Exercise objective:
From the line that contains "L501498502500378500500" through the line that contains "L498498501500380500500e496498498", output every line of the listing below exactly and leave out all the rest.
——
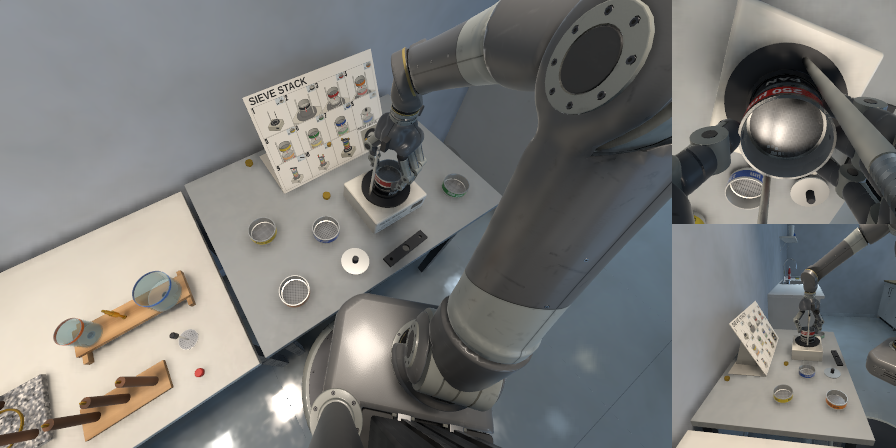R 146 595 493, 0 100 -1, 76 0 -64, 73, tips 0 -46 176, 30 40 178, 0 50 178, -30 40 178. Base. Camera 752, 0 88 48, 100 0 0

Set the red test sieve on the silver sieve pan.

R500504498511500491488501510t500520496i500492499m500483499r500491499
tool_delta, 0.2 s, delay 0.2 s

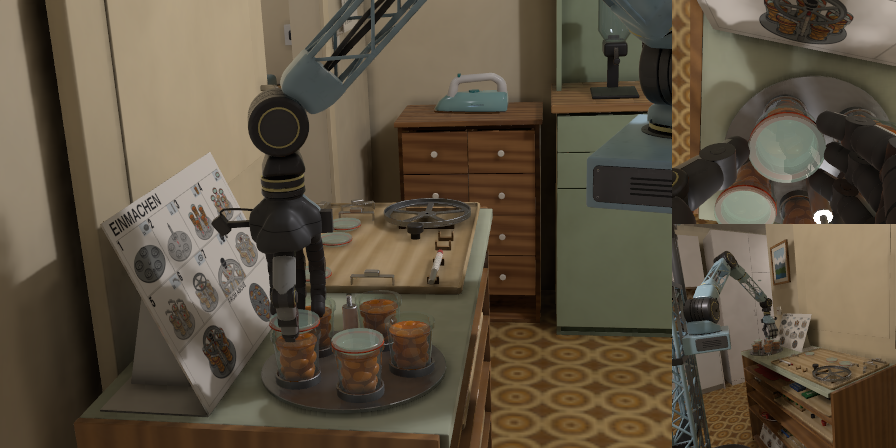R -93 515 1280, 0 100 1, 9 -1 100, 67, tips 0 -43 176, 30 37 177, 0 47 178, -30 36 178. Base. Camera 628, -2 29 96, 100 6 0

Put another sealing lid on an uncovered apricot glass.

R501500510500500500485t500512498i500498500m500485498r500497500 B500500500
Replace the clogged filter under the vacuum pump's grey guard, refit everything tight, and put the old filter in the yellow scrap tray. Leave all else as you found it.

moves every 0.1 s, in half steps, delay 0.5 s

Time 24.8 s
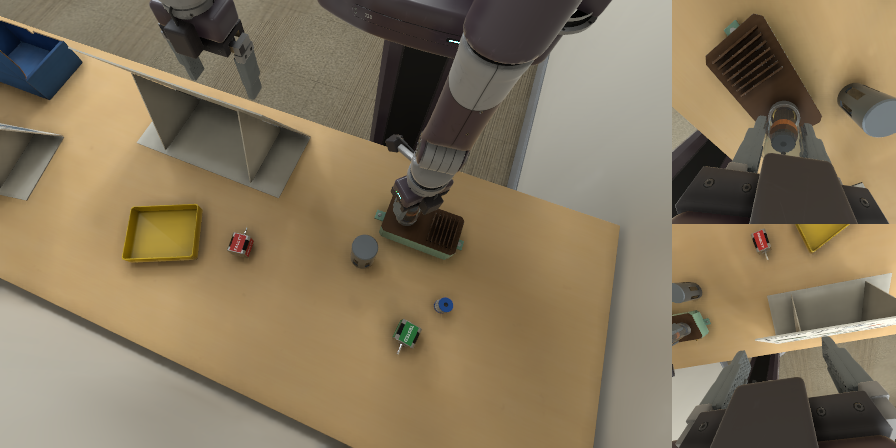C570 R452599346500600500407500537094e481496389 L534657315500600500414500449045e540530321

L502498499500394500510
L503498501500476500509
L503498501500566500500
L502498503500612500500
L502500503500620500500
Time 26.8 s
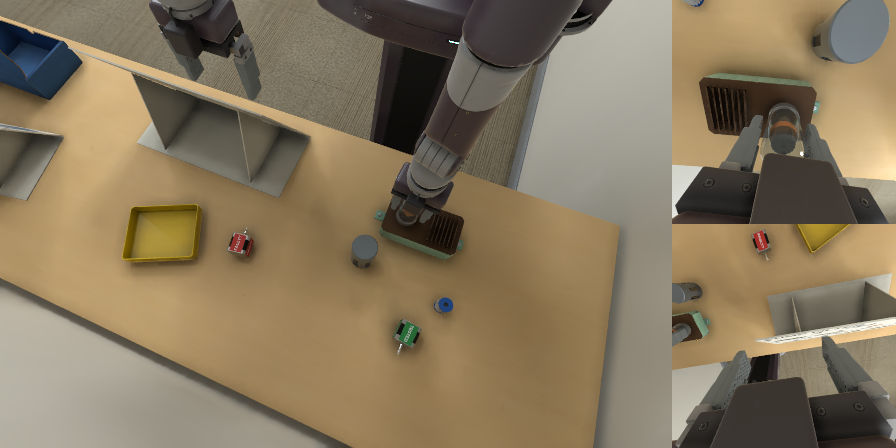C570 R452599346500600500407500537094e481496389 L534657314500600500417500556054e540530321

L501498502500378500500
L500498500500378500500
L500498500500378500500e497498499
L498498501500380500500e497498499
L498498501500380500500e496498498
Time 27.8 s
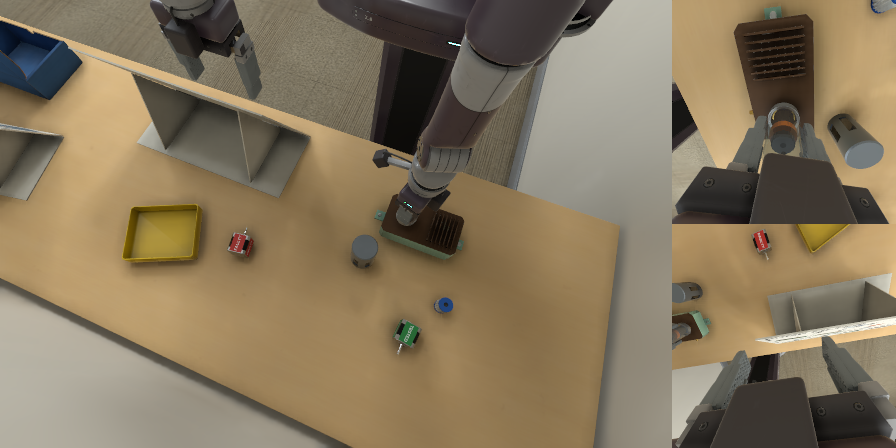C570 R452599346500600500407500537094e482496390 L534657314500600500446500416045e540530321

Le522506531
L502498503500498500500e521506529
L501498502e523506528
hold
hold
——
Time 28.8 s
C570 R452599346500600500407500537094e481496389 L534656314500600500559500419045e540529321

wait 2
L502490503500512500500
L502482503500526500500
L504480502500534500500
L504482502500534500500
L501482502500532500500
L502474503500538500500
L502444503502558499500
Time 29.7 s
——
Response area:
L501498502500378500500
L500498500500378500500
L500498500500378500500e497498499
L498498501500380500500e497498499
L498498501500380500500e496498498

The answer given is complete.